The advantages of a wider handlebar will be obvious to anyone who has been riding a recent vintage mountain bike. The standard spec for off-road bars has grown year after year and for good reason, not only does it give you better leverage and control over your front wheel, but it is also addictive. Once you have been riding a bike with extra wide handlebars it is difficult to go back to something even just a little bit more narrow. I spent the winter last year riding my single speed with some extra wide bars on her, and in the spring when I busted out my cross-country bike with the slightly narrower handlebars those bars lasted for one ride and I changed them out immediately. They felt completely inadequate.

 

While I thought that I would miss my carbon fiber handlebar because of its smooth ride quality I came to appreciate the precision of a stiff aluminum bar and the sense of control that it instilled.  The aluminum offers that added advantage of showing any damage it may receive from a crash or other kind of fall. Many pro teams run aluminum bars because in the event of a crash any damage to a carbon bar may be “under the tape”, meaning that it may be severely damaged but since you can’t see the damage you might have to find out the hard way that it is already broken.

The JK 48’s I purchased are a small size with a short (70mm) reach and moderate (125mm) drop which meant that I didn’t have to change my stem to accommodate the extra width since both the hoods and the drops are a little closer and it makes up for them being at a wider stance. They also come in a medium size with a 80mm reach and a 135mm drop and also a large size with a 90mm reach and a 145mm drop. I weighed the bars before I put them on but only to compare them to the carbon bars I was taking off.  The comparison was not even close and I decided to put that number out of my mind forever and just enjoy the wide and stiff feel of the JK 48’s.

I customized my JK 48’s with my homemade ergo inserts to give me a comfortable flat spot in the drops and then added some gel dampening pads and wrapped them with Fi’zi:k Performance bar tape with 3mm of padding. Between the gel padding and the 3mm handlebar tape I have some fat and cushiony handlebars which work well out on the dirty roads.

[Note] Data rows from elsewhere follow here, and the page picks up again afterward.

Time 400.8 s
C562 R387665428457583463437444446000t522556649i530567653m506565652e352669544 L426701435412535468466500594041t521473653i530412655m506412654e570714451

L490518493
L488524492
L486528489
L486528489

I come in at just over six feet tall and with some fairly wide shoulders so you can see how these bars fit me nicely but I think anyone who rides drop bars in the dirt could benefit from a wider pair of handlebars.  You may not need to go as wide as the JK 48’s. You may just want to get a handlebar a little wide than the one you have like going from a 44cm to a 46cm.  Even a small increase in width can give you a superior sense of control over the bike out in the rough stuff, or just out of the saddle. The narrower drop bars are fine on the paved roads but the dirty roads require some different equipment.  Aerodynamics are not as important of a consideration out in the dirt since the speeds are often lower while bike handling and control are much more important making a wide pair of handlebars a great choice for your dirty bike.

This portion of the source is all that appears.